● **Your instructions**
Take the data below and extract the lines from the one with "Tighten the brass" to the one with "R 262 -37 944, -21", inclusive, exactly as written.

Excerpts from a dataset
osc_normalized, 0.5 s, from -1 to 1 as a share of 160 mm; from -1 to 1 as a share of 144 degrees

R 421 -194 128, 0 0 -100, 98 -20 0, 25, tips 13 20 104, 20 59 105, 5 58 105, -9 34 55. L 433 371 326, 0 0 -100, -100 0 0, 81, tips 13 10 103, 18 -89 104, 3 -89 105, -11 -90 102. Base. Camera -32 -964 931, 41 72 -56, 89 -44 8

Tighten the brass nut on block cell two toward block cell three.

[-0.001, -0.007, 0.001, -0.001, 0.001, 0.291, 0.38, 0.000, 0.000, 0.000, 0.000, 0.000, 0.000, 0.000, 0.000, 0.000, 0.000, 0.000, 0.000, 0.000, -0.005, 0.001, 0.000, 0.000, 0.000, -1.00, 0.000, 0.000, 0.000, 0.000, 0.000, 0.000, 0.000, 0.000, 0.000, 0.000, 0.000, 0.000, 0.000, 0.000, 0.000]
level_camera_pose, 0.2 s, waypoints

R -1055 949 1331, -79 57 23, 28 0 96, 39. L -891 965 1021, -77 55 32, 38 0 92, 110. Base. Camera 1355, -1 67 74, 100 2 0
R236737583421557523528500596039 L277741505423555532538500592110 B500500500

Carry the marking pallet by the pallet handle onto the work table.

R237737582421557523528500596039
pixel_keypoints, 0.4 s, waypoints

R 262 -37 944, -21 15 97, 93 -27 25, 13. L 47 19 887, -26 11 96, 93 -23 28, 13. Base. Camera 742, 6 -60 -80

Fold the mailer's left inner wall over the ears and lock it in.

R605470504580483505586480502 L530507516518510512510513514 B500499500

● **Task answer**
Tighten the brass nut on block cell two toward block cell three.

[-0.001, -0.007, 0.001, -0.001, 0.001, 0.291, 0.38, 0.000, 0.000, 0.000, 0.000, 0.000, 0.000, 0.000, 0.000, 0.000, 0.000, 0.000, 0.000, 0.000, -0.005, 0.001, 0.000, 0.000, 0.000, -1.00, 0.000, 0.000, 0.000, 0.000, 0.000, 0.000, 0.000, 0.000, 0.000, 0.000, 0.000, 0.000, 0.000, 0.000, 0.000]
level_camera_pose, 0.2 s, waypoints

R -1055 949 1331, -79 57 23, 28 0 96, 39. L -891 965 1021, -77 55 32, 38 0 92, 110. Base. Camera 1355, -1 67 74, 100 2 0
R236737583421557523528500596039 L277741505423555532538500592110 B500500500

Carry the marking pallet by the pallet handle onto the work table.

R237737582421557523528500596039
pixel_keypoints, 0.4 s, waypoints

R 262 -37 944, -21 15 97, 93 -27 25, 13. L 47 19 887, -26 11 96, 93 -23 28, 13. Base. Camera 742, 6 -60 -80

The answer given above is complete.